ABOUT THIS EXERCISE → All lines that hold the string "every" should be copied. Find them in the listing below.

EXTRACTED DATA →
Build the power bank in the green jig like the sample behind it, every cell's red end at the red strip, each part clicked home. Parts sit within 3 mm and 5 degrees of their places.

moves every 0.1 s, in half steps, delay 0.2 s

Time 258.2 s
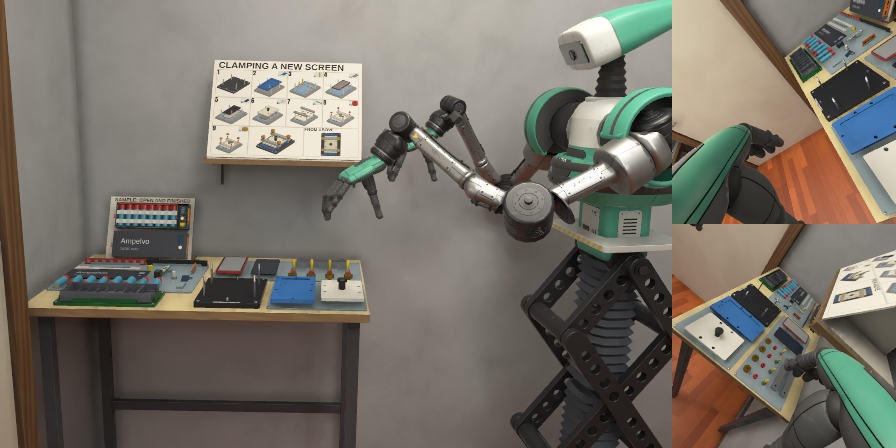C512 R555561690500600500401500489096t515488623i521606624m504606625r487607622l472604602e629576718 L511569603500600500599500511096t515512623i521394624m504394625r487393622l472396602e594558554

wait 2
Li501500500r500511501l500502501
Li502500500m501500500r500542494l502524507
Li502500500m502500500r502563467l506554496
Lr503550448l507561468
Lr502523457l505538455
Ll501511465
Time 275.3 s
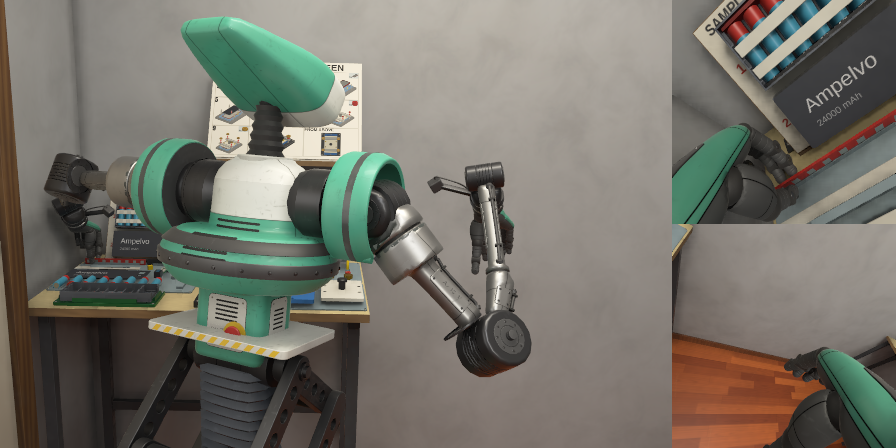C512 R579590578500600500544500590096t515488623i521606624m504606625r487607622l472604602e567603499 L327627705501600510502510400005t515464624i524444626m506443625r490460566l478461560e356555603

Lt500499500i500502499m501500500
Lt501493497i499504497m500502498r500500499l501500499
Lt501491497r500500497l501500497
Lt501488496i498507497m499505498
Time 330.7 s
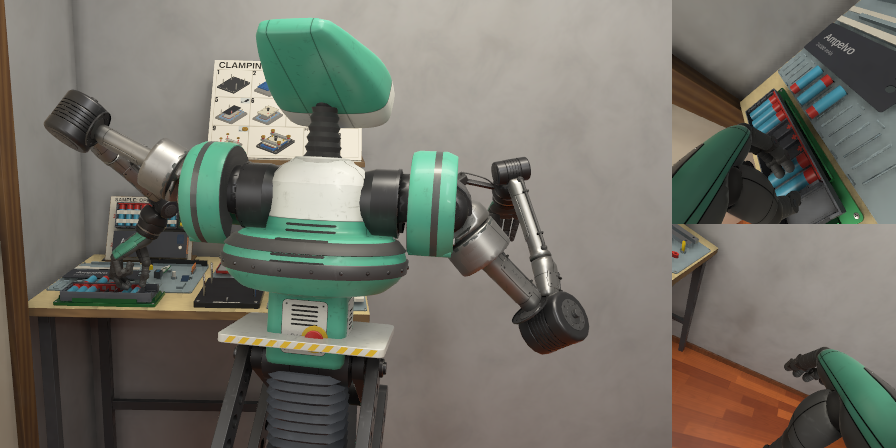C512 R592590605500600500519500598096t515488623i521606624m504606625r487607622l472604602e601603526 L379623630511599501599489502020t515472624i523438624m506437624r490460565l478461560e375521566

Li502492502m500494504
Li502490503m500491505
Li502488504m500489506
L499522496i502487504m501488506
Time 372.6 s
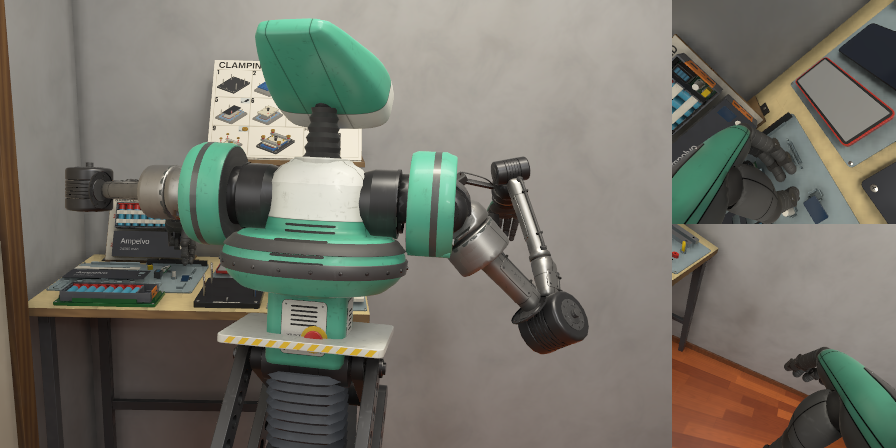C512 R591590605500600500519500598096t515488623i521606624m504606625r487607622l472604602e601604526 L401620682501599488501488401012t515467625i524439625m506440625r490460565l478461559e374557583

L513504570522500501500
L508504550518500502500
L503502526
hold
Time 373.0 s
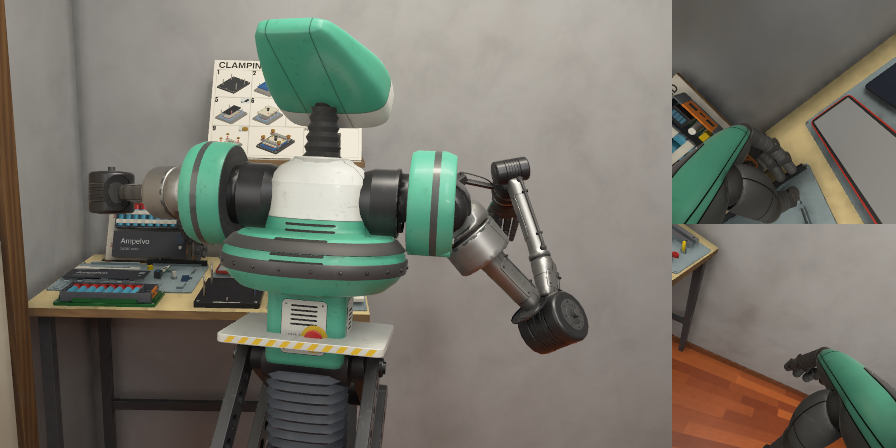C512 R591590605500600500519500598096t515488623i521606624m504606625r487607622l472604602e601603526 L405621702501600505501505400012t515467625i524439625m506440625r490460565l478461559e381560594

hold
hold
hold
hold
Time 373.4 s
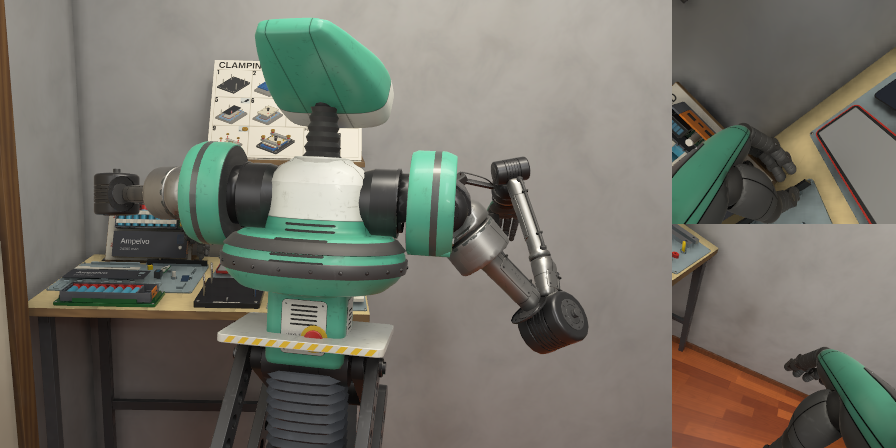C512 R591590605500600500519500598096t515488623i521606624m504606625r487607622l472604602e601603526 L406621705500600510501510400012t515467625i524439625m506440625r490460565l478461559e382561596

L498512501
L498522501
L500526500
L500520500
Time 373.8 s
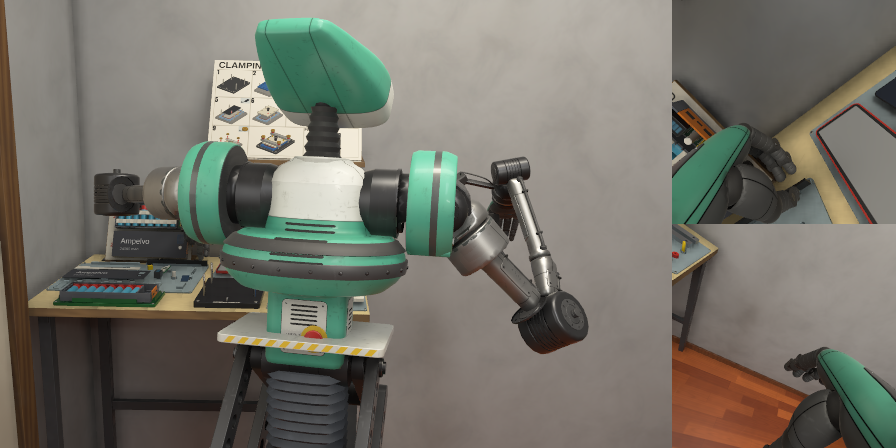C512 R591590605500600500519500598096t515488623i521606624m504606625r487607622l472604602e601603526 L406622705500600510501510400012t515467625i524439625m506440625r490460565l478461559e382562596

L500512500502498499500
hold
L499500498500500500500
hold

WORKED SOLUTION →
Build the power bank in the green jig like the sample behind it, every cell's red end at the red strip, each part clicked home. Parts sit within 3 mm and 5 degrees of their places.
moves every 0.1 s, in half steps, delay 0.2 s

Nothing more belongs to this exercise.